Son premier poste fut à Oran où il est face à lui-même. En 1881, de nouveaux problèmes de santé l'obligèrent à aller vers des climats plus chauds comme à Lisbonne ou le grand séminaire de Nice. En 1884, il fut nommé au séminaire de Cahors où il enseignait la théologie et la morale.

Malgré la déception de ne pouvoir aller en Chine, en fils de saint Vincent il acquit la conviction que les fruits des missions ne pouvaient être maintenus sans la participation d'un clergé local bien formé au séminaire. Durant toute sa vie, Monsieur Portal ne manquera jamais de rappeler l'importance de la formation des futurs prêtres comme une œuvre éminemment vincentienne.

Sa nouvelle mission de professeur de Grand Séminaire diocésain l'obligeait à se plonger dans la lecture de nombreux ouvrages de morale et de dogmatique. Il faut dire aussi que la maladie lui avait donné le goût de l'étude. Sa grande ouverture d'esprit lui fit aussi découvrir de nombreux ouvrages. Progressivement, il ressentit toute l'importance de l'histoire en théologie. «Mes lectures étaient dirigées du côté de l'histoire même au point de vue théologique» dira-t-il plus tard en 1909. «La théologie n'est qu'une histoire de ce que Dieu a révélé aux hommes» (Extrait d'une lettre de 1887). Dans cette ligne historique, il rencontre l'Essay de Newman et l'ouvrage sur l'unité de l'Église de l'Allemand Mohler. Dans la tradition de l'École Française du XVIIe siècle, il se mit à lire plus directement les Pères de l'Église pour y découvrir la lente élaboration des dogmes et par conséquent le développement dans le temps de la doctrine chrétienne. Il eut également un intérêt pour l'histoire récente du catholicisme français: «J'avais toujours été particulièrement intéressé par l'histoire de l'Église de France dont la physionomie propre m'attirait. Dans les derniers temps (ceux qui précédèrent sa rencontre avec Halifax), j'avais suivi avec beaucoup d'attention les biographies et les études se rapportant à notre mouvement catholique du XIXe siècle.
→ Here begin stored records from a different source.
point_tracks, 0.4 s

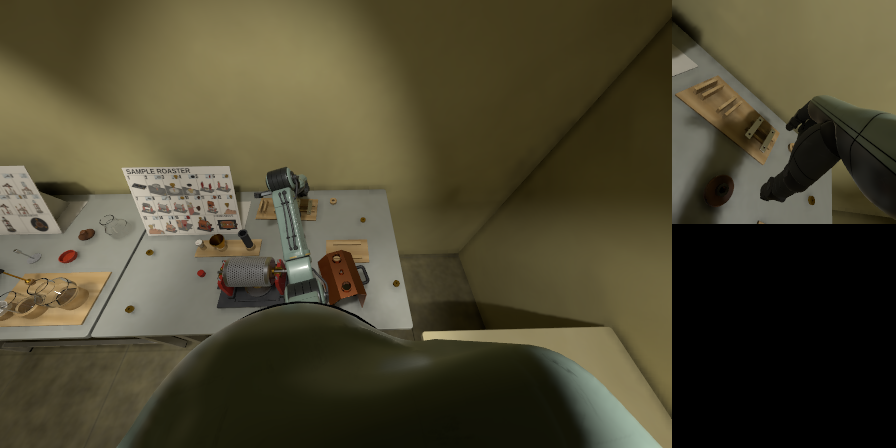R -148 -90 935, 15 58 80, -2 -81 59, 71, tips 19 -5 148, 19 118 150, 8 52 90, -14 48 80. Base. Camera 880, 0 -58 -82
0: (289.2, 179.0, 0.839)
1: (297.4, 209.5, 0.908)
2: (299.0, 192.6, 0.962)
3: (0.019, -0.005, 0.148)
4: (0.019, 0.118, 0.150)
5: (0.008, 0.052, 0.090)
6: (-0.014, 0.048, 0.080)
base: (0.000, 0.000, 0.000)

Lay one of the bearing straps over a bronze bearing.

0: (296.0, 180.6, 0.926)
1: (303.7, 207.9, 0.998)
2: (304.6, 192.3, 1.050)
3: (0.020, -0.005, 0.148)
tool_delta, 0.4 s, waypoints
Ces dernières lectures avaient contribué à augmenter mon amour de l'Église: elles avaient encore mis sous mes yeux des exemples dont le souvenir, plus tard, ne fut pas sans influence sur ma conduite dans des circonstances difficiles». (Extrait de «l'union des Églises», texte manuscrit).
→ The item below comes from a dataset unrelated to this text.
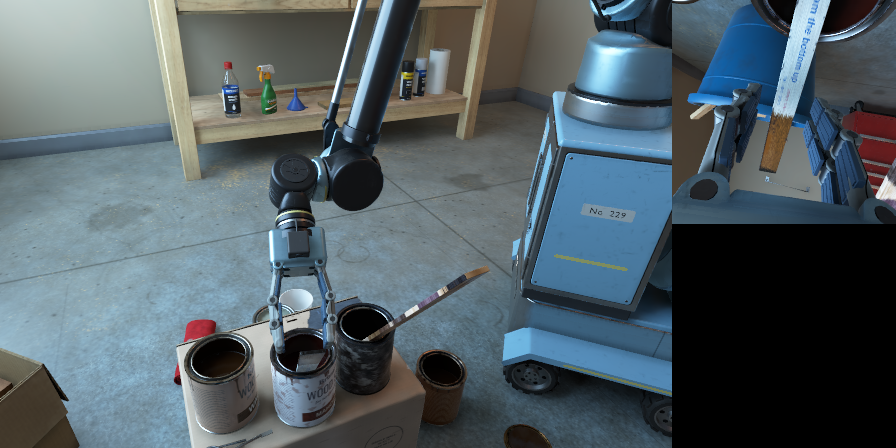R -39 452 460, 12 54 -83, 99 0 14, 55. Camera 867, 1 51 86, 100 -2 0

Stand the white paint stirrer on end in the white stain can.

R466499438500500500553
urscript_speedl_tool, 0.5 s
De riches lectures permettent ainsi à Monsieur Portal de sortir d'un certain fixisme en théologie. De plus, les données nouvelles des sciences et les recherches menées par certains universitaires comme Alfred Loisy ne perturbent nullement sa foi. Mais, il faut bien dire que la démarche de Portal était peu commune à l'époque pour un professeur de dogme et de morale qui ne devait se contenter simplement de commenter les manuels! Un tel professeur ne pouvait que surprendre ses élèves du séminaire de Cahors. Écoutons le témoignage de l'un d'eux, Mgr Jean Calvet: «Les leçons de morale étaient quelconques mais elles étaient traversées, sans que l'on comprit bien pourquoi, de considérations sur l'histoire des sacrements et de renseignements journalistiques sur les évènements religieux contemporains. Ce professeur qui faisait par devoir son métier de professeur, était habité par une idée, vivait une idée qui venait de lui et de quelques-uns de ses amis. Il rêvait de l'union des Églises chrétiennes, et il travaillait à la réunion des Églises chrétiennes» (Jean Calvet: «Visages d'un demi-siècle» p. 10).
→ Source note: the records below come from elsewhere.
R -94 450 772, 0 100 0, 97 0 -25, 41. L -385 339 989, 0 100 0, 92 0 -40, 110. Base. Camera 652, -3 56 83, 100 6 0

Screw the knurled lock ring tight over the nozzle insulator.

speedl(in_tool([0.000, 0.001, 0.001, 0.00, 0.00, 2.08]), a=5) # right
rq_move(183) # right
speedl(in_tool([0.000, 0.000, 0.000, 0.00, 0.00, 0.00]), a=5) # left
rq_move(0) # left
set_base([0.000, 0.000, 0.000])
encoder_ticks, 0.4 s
Première campagne anglo-romaine 1889 - 1896

La vocation œcuménique de Monsieur Portal commença fortuitement par une simple rencontre avec un anglican, Lord Halifax. Nous sommes donc bien loin des hautes sphères universitaires. Un peu comme saint Vincent, Monsieur Portal aurait pu dire: «Nous n'y pensions pas! ».

L'aventure débuta sur l'île de Madère où Halifax s'était rendu en décembre 1889 avec son fils aîné Charles atteint de la tuberculose. Au même moment, Monsieur Portal remplaçait depuis septembre un des deux aumôniers souffrants de l'hospice de Funchal. Mais la maladie fut de courte durée et Portal se trouva rapidement désœuvré. Il reçut un jour la visite de Lord Halifax tout aussi désœuvré que lui. Il cherchait de la compagnie pour ses longues promenades sur l'île. Depuis longtemps, il s'intéressait aussi à la famille et aux œuvres de saint Vincent. Ils firent de nombreuses promenades en discutant de problèmes religieux. Portal éprouva le désir de convertir l'anglican. Mais une profonde amitié mêlée de respect commença à naître entre les deux hommes.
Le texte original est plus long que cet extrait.